Will They Like It? Yes.
| BOSTON
Ask kids for a quick list of cool summer entertainment and listen for the usual suspects: in-line skates, video games, a movie, maybe a book.
Then tell them they overlooked a key option: the pipe organ.
That's right, that majestic, pew-rattling, complicated king of instruments -- friend of Bach and a resonant voice in cathedrals. It may not seem to have the makings of a summer teen blockbuster. Many kids probably don't even know what one looks like. But to more than a few enthusiastic teens, the pipe organ is providing a resounding introduction this summer to one of the older forms of surround-sound.
Just ask the people at Pipe Organ Encounters camps, week-long events for teens held around the United States. A decade ago, the New York-based American Guild of Organists peered into the future and saw very few new faces to fill the benches of the nation's pipe organs.
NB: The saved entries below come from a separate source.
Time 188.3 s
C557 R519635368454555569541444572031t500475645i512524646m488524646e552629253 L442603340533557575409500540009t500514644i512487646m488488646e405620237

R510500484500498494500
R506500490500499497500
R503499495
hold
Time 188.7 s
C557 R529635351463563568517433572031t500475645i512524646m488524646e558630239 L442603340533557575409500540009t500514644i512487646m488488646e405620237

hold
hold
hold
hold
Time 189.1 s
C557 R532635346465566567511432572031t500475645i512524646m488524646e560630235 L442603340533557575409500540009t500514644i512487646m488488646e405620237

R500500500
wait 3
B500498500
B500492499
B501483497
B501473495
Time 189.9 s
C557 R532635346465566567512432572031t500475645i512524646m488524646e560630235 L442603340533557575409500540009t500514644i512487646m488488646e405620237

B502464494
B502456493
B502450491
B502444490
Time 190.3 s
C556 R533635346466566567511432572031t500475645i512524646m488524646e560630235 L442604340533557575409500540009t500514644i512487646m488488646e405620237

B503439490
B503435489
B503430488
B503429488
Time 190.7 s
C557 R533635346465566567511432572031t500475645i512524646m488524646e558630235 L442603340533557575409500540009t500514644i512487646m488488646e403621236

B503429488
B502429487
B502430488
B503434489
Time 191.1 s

Undeterred by suggestions that the instrument was more linked in teens' minds with wingtips than Nikes, it set up the camps to allow kids to play, listen to, and even crawl inside these musical mammoths.
The camps' popularity goes to show adults shouldn't make assumptions about what students will and won't go for. To be interesting, arts education doesn't have to revolve around cutting-edge media. Just as opera surprised many by striking a chord with young adults, an aristocratic instrument with a centuries-old tradition is showing that it can lure video-generation members.
Granted, these teens are already musicians, typically intermediate-level pianists who are game to get their hands on two keyboards and their feet hovering above even bigger keys. But hey - it's a place where the lightning-quick finger-dancing of video games and some fancy soccer footwork might come in handy. And students and their parents can share the thrill of the instrument's stentorian tones.